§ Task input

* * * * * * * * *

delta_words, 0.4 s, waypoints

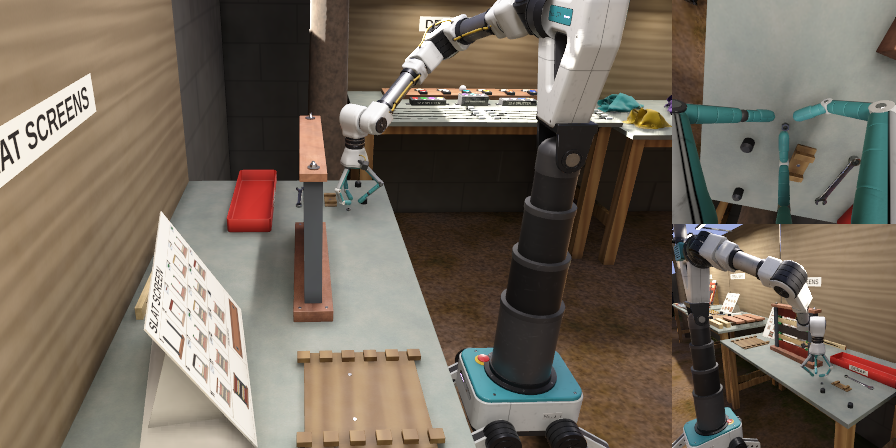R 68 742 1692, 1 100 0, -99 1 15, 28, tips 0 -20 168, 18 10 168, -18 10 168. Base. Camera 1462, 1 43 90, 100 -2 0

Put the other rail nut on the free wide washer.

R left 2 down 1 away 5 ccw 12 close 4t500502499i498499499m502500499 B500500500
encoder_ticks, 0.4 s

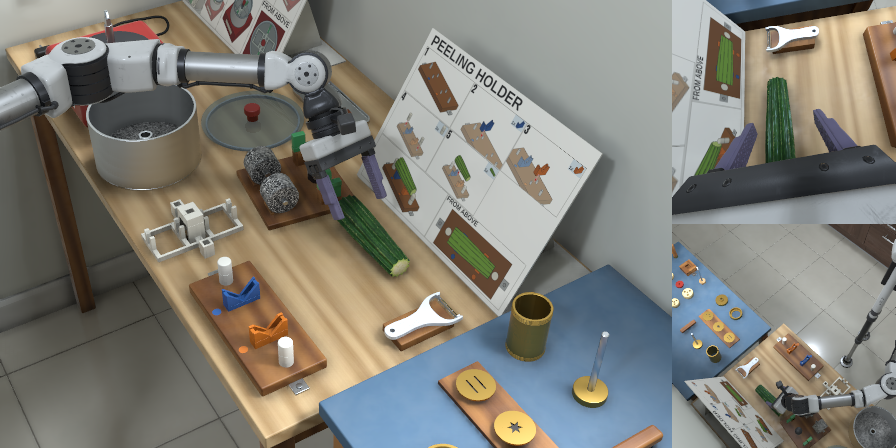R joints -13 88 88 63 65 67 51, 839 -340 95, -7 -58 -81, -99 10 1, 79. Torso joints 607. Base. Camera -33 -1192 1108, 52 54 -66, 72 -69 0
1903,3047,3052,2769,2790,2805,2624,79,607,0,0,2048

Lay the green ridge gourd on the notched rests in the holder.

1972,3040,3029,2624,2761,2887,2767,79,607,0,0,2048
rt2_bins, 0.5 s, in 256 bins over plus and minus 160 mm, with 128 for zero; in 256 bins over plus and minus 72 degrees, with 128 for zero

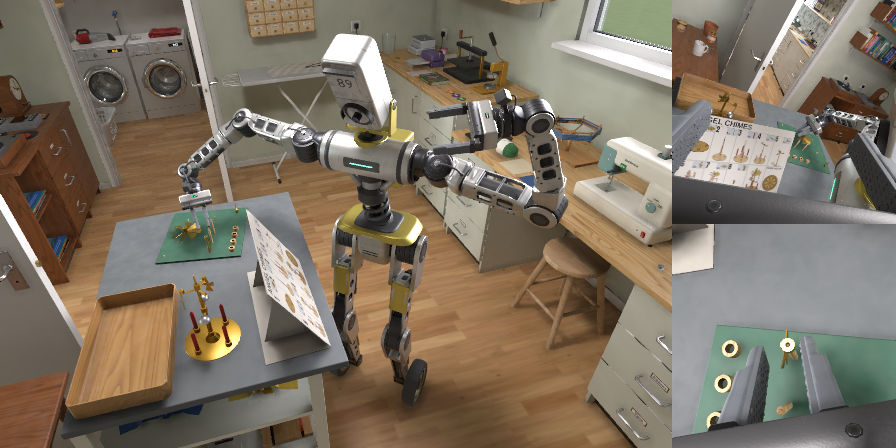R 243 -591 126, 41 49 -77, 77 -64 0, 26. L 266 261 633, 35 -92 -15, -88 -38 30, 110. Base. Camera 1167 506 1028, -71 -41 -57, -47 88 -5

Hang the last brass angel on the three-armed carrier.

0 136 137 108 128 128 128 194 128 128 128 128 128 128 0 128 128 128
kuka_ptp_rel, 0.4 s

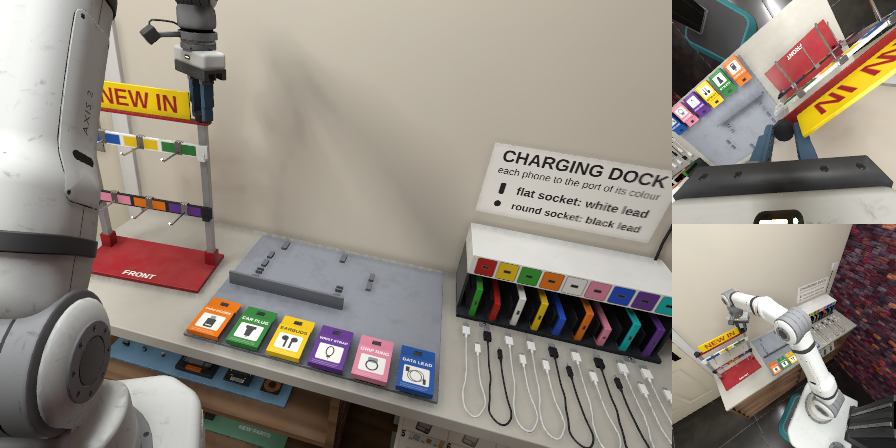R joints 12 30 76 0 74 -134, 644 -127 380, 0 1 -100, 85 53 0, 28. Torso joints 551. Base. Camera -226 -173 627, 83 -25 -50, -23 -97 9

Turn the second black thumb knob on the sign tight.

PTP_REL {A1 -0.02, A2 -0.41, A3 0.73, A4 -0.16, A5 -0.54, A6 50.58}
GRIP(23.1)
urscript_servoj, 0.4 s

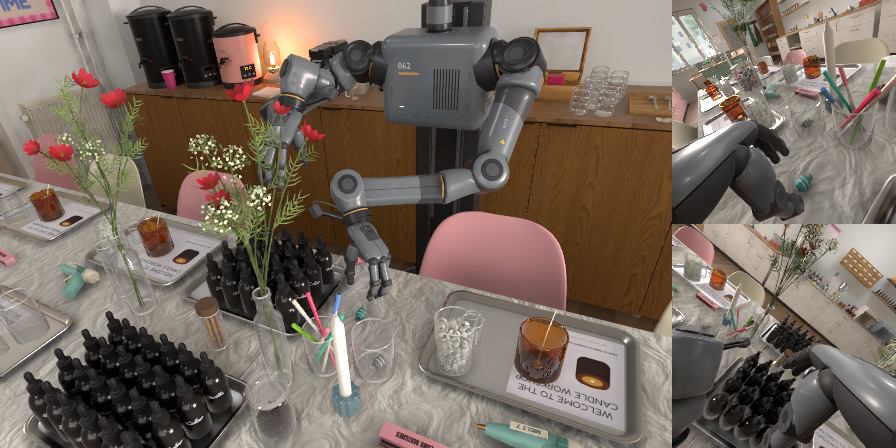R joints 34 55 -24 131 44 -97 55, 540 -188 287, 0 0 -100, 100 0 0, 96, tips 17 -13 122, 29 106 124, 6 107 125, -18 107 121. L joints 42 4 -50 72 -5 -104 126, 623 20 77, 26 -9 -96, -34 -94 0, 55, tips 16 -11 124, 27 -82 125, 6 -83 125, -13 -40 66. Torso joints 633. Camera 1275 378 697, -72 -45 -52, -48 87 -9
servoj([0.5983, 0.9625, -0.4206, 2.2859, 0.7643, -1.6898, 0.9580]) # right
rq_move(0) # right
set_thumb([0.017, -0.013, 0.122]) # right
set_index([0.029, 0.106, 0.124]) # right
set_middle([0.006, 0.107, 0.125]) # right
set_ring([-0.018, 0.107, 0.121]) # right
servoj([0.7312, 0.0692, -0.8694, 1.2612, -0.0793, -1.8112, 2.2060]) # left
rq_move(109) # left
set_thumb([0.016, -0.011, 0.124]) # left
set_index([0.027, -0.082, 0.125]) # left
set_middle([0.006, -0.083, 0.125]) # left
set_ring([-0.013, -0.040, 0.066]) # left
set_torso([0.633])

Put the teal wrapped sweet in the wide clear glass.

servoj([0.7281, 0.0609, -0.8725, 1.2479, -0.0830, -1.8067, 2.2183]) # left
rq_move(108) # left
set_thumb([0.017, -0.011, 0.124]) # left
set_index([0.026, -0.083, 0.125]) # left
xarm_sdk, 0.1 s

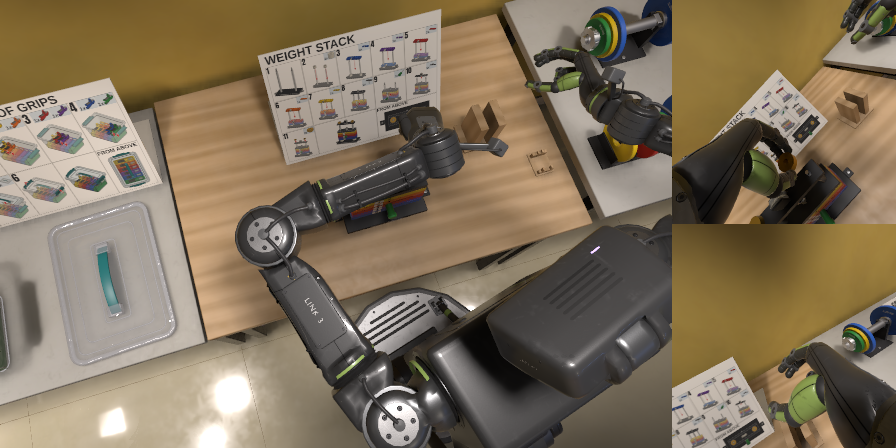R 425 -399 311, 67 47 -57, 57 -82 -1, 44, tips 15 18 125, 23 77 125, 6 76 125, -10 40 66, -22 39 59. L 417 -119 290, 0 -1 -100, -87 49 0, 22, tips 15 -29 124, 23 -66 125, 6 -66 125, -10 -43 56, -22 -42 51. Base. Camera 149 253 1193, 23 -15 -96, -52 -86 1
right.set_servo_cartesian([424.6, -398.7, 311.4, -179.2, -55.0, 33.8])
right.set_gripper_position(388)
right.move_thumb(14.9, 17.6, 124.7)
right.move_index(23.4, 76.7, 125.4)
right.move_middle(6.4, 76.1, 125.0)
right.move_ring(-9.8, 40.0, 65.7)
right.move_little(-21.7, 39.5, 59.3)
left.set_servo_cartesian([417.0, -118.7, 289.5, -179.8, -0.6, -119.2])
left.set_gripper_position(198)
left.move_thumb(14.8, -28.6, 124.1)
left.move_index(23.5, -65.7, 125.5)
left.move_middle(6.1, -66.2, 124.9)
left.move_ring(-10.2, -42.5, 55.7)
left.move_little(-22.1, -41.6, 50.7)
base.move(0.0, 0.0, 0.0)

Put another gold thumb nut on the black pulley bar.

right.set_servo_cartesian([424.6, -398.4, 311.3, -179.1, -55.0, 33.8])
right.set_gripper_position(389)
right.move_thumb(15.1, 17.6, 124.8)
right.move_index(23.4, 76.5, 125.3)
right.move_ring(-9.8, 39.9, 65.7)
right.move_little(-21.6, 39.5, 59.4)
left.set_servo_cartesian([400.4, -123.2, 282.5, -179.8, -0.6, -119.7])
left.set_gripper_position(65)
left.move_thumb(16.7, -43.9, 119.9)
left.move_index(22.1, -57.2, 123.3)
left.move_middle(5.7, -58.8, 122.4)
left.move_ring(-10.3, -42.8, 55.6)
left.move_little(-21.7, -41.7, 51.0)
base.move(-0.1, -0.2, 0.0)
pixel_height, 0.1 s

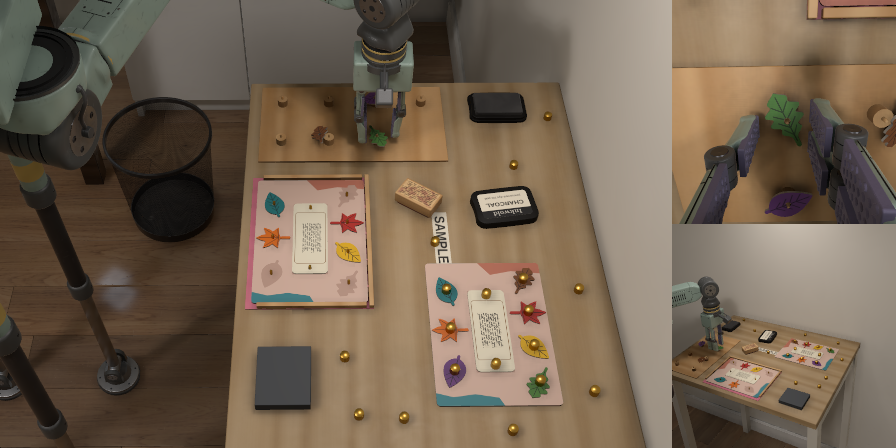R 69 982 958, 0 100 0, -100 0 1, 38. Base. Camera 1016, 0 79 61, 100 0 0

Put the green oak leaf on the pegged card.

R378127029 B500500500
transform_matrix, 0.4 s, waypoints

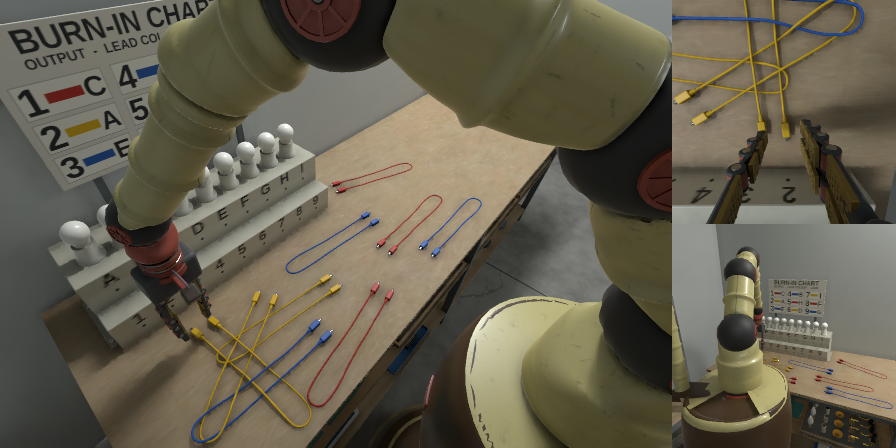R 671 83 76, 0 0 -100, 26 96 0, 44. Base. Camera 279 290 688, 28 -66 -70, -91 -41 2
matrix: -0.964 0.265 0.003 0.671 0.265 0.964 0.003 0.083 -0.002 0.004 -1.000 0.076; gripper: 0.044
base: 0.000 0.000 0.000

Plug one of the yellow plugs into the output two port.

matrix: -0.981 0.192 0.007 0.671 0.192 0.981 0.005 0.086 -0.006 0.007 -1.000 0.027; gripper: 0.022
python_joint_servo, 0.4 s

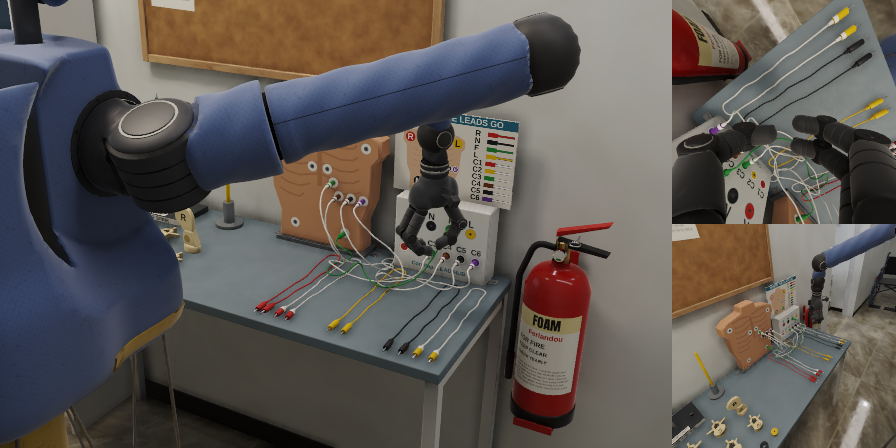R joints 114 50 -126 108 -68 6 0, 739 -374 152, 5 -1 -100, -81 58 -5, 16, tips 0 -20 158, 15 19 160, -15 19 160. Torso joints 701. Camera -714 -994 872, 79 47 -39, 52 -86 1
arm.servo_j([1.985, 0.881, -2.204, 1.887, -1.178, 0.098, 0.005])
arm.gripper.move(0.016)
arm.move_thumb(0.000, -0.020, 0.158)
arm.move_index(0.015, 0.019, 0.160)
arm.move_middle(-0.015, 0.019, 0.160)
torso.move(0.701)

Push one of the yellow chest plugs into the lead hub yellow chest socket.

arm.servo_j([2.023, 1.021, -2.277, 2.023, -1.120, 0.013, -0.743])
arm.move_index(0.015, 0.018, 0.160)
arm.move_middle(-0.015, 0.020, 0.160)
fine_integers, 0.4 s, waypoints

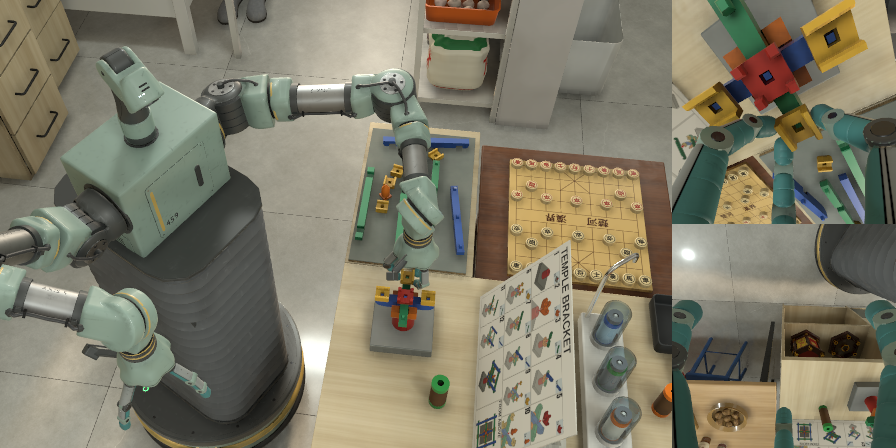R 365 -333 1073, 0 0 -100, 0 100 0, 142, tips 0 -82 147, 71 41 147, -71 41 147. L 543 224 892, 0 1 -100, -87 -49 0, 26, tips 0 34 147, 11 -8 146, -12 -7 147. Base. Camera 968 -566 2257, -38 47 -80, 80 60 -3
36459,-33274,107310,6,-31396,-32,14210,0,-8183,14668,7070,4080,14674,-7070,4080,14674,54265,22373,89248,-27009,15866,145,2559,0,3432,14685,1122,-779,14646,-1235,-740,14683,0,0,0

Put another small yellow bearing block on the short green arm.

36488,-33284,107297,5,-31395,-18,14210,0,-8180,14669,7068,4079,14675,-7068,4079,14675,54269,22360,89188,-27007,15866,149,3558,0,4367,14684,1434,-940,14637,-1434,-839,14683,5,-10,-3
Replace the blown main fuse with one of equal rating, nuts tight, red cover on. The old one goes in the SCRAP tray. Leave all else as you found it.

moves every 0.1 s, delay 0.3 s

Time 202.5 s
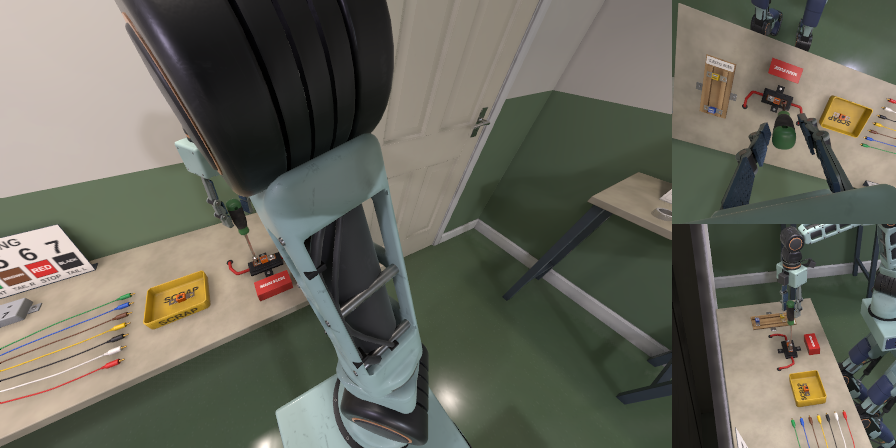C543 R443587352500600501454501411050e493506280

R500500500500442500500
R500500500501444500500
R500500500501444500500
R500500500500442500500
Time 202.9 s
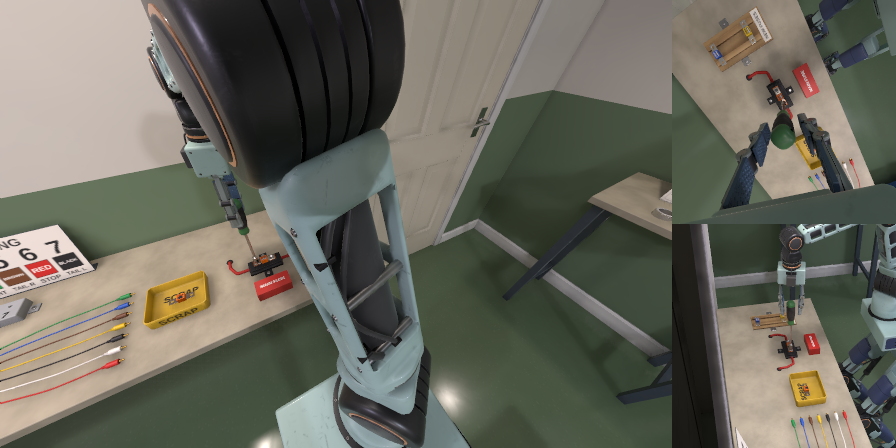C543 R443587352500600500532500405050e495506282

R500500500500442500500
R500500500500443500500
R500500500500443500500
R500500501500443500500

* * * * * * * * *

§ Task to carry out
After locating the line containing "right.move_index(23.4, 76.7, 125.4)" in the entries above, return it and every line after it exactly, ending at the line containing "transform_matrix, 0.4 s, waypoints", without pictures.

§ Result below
right.move_index(23.4, 76.7, 125.4)
right.move_middle(6.4, 76.1, 125.0)
right.move_ring(-9.8, 40.0, 65.7)
right.move_little(-21.7, 39.5, 59.3)
left.set_servo_cartesian([417.0, -118.7, 289.5, -179.8, -0.6, -119.2])
left.set_gripper_position(198)
left.move_thumb(14.8, -28.6, 124.1)
left.move_index(23.5, -65.7, 125.5)
left.move_middle(6.1, -66.2, 124.9)
left.move_ring(-10.2, -42.5, 55.7)
left.move_little(-22.1, -41.6, 50.7)
base.move(0.0, 0.0, 0.0)

Put another gold thumb nut on the black pulley bar.

right.set_servo_cartesian([424.6, -398.4, 311.3, -179.1, -55.0, 33.8])
right.set_gripper_position(389)
right.move_thumb(15.1, 17.6, 124.8)
right.move_index(23.4, 76.5, 125.3)
right.move_ring(-9.8, 39.9, 65.7)
right.move_little(-21.6, 39.5, 59.4)
left.set_servo_cartesian([400.4, -123.2, 282.5, -179.8, -0.6, -119.7])
left.set_gripper_position(65)
left.move_thumb(16.7, -43.9, 119.9)
left.move_index(22.1, -57.2, 123.3)
left.move_middle(5.7, -58.8, 122.4)
left.move_ring(-10.3, -42.8, 55.6)
left.move_little(-21.7, -41.7, 51.0)
base.move(-0.1, -0.2, 0.0)
pixel_height, 0.1 s

R 69 982 958, 0 100 0, -100 0 1, 38. Base. Camera 1016, 0 79 61, 100 0 0

Put the green oak leaf on the pegged card.

R378127029 B500500500
transform_matrix, 0.4 s, waypoints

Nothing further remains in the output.